When two entities interact, there are frequently situations where coordination is useful. However, there is also the possibility that an entity might betray the other, so it's not an optimal algorithm to just assume that other entities you encounter will want to cooperate. The Tit-for-Tat algorithm in the Prisoner's dilemma game gives a good example of an algorithm which can do a good job of cooperating, but isn't particularly vulnerable to betrayals. Unfortunately, the Prisoner's Dilmma game is too limited for Tit-for-Tat to be generally useful. Still, you can see some elements of the Tit-for-Tat strategy in peoples desire for revenge when somebody hurts them.

I think that the largest obstruction to being able to produce something like Tit-for-Tat in a more general case is the fact that in more interesting games we don't have access to complete information. In Tit-for-Tat, if you are betrayed, you know you are betrayed. Furthermore, you know exactly how much you were harmed, and you know you will have an oppourtunity to redress that wrong exactly. In more realistic environments, you are not always certain who betrayed you, or potentially even if you were betrayed. You might not have an opportunity to redress any wrong done to you, and most importantly, you might be in a situation where someone is going to get hurt regardless of the situation.

Two games that I'm particularly interested in, because they are largely, if not totally, driven by social interaction, are Survivor and Diplomacy. The essential mechanic of survivor is that players are gradually eliminated by a vote. Each round, one player is voted off (The TV show had more elaborations, but the vote is at the core of the game). Social interaction is key in convincing players not to vote for you. Diplomacy is a war game, based on WWI. The interesting thing is that it is a 7 player game, and there is no random element. Again, negotiation is key, but Diplomacy is even more interesting, because moves are not necessarily directed solely at one player or another, or even at any player. For more information about Diplomacy, check out The Diplomatic Pouch.
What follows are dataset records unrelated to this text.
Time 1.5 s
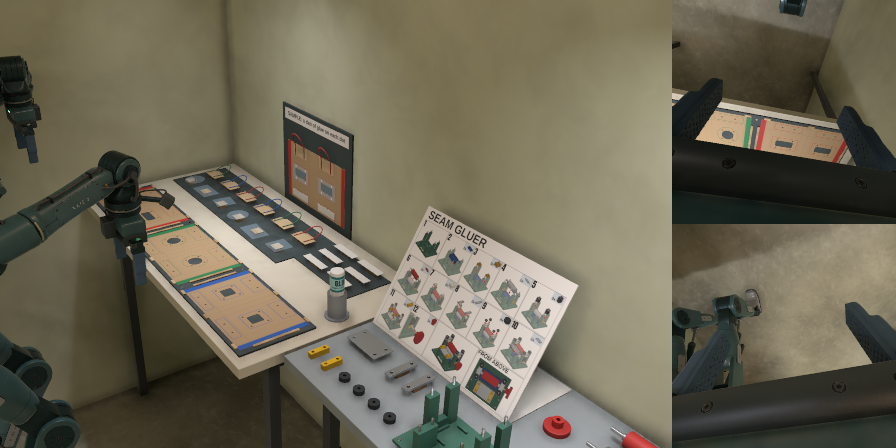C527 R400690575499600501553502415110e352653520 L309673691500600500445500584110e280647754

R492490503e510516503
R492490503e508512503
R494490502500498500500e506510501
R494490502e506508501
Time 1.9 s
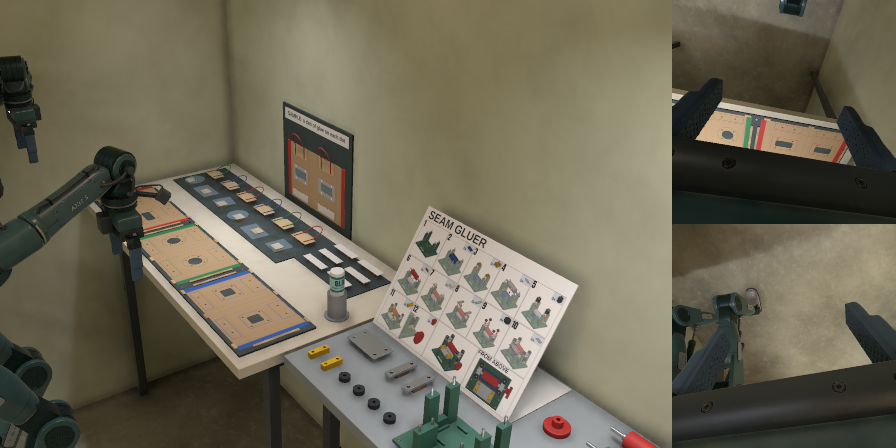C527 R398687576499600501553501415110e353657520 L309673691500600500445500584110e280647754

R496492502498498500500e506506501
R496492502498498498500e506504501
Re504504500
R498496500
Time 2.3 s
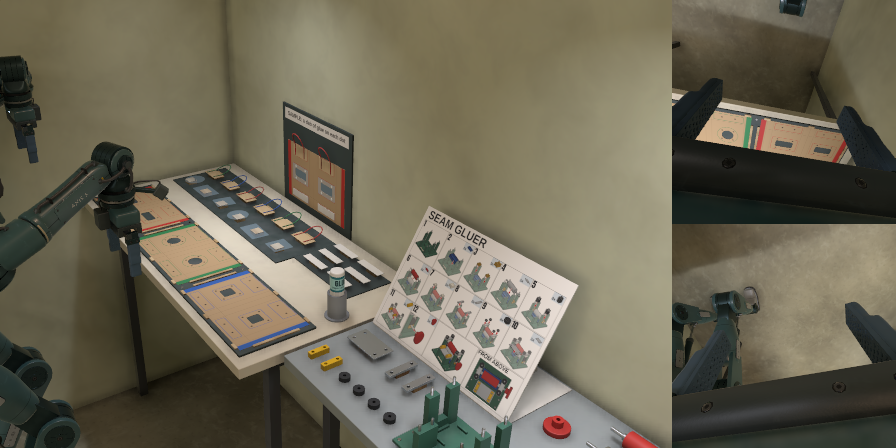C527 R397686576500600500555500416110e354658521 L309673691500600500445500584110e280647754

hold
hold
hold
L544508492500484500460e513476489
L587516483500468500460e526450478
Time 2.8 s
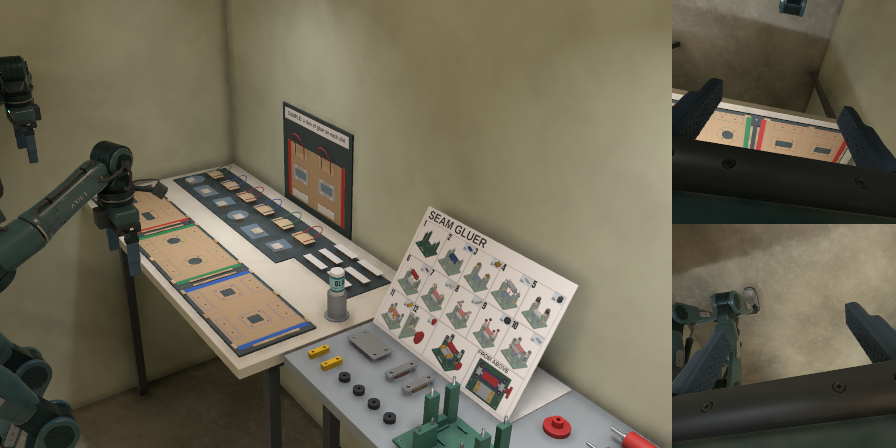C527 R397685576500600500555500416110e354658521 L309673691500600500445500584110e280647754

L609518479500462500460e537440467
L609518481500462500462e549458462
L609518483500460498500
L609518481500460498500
There are a number of general strategies and concepts that seem to arise frequently in games of this type.

Ally
Someone who is cooperating with you. Perhaps because their interests are aligned with yours, perhaps because they've made a commitment.
Promise
People make decisions about how to behave based on how they believe other people will behave. Since players cannot completely predict the behavior of other players (If they could, you could treat the other player as just a piece of the game world, from the perspective of the first player), it is useful for players to exchange information about what they will do in the future. Of course, players are not bound by this exchange of information, so you have the question of whether or not to believe a promise. Note that you can hurt a player by making a false promise, even if your subsequent game move is in no way harmful to them. I could go on, but this is enough for a definition.
Attack
Players can act in ways that are overtly harmful to other players. In Survivor this would be voting another player off. In Diplomacy, it could be besieging their country.
Treachery
Treachery is worse than an attack, interestingly. People get more mad at you if you betray them, than if you act directly against them. The essence of treachery (IMHO - this is getting awfully philosophical :) is deception about your intentions towards the betrayed.
Revenge
I would classify Revenge as going above and beyond a simple righting of the status quo. To use an example from Diplomacy this time, If a country attacks you, it may be the case that your best course of action is to just write off the territory you lost, and go on from there. The impulse to revenge directs you to take back what was stolen, and then take some more. I believe that this is a useful impulse, because punishing people for attacking you will hopefully dissuade people from attacking you in the future. Ideally, you'd like everyone to believe that if they attacked you they would suffer grievously. However, taking revenge imposes a cost on you, as well as the person you are attacking. This is why one of the very interesting questions of the game of Diplomacy is when to take revenge. Some of the best diplomacy players will nearly ignore an attack, and immediately begin negotiating with the attacking player to achieve some other end. This is another definition which is getting to long. I'll get back to this later.